Mais surtout, la promesse de RER métropolitains ne s’inscrit dans une vision caduque de l’aménagement du territoire dans un contexte d’urgence écologique absolue. Quels en seraient les bénéfices pour la population ? Les formules incantatoires du Président de la République appelant à plus de qualité de vie grâce aux RER métropolitains ne cachent pas les intentions productivistes poursuivant la concentration accrue des richesses, des activités économiques, financières, stratégiques, autour des centres métropolitains au détriment des territoires alentours. Il s’agit là d’étendre encore les bassins d’emploi, obligeant la population à toujours plus de déplacements quotidiens, toujours plus loin, toujours plus de fatigue physique et psychique, toujours plus d’une prétendue vitesse qui cache une perte de temps considérable dans nos vies. Les territoires « autour » des centres métropolitains ne sont considérés que comme des réservoirs de main d’œuvre jetable, d’espaces naturels artificialisables, réceptacles des déchets de la ville ; des lieux où l’on dort, mais où l’on ne travaille pas et où l’on n’a plus le temps d’y vivre ! L’espace et le temps des citoyennes et citoyens ne sont pas libérés du productivisme. Ce dernier les « privatise » encore plus vite avec les RER métropolitains.

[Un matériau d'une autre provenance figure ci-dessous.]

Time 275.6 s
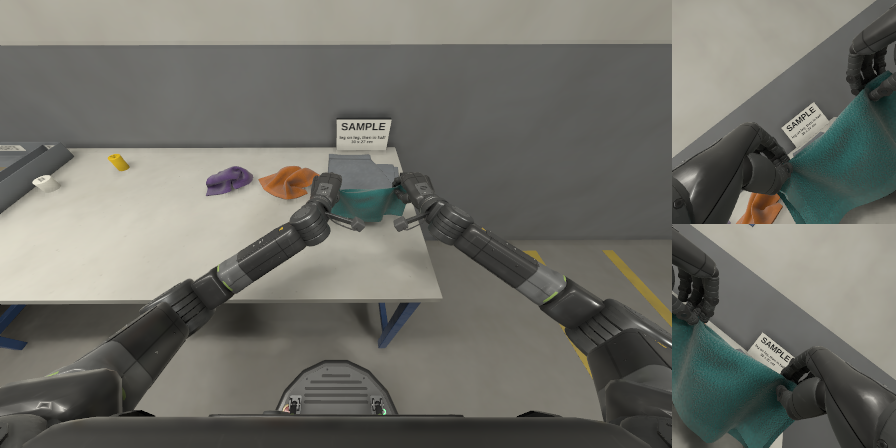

La course à la croissance des grands projets métropolitains est celle des infrastructures consommatrices d’énergie et de matières premières, destructrices de la biodiversité. Cela va à l’encontre d’un nouvel équilibre global à rechercher, dans le respect des milieux naturels et du climat. Des RER qui renforcent la métropolisation, ne sont pas seulement une illusion ou une fausse bonne idée. Ils traduisent une vision qui est celle du monde d’avant à l’heure où il faut organiser la démobilité, ralentir, organiser la dé-métropolisation. L’avenir de la politique des transports ne doit plus être pensé seulement comme celle du « report modal », de l’automobile vers le ferroviaire, mais comme celle qui interroge et agit sur les besoins.
Une autre vision de l’aménagement du territoire s’impose donc, celle qui privilégie la proximité, économise les déplacements, s’efforce concrètement de relocaliser l’emploi là où habitent les gens. Il est temps d’entrer dans une société post métropolisation qui redonne vie à chaque territoire.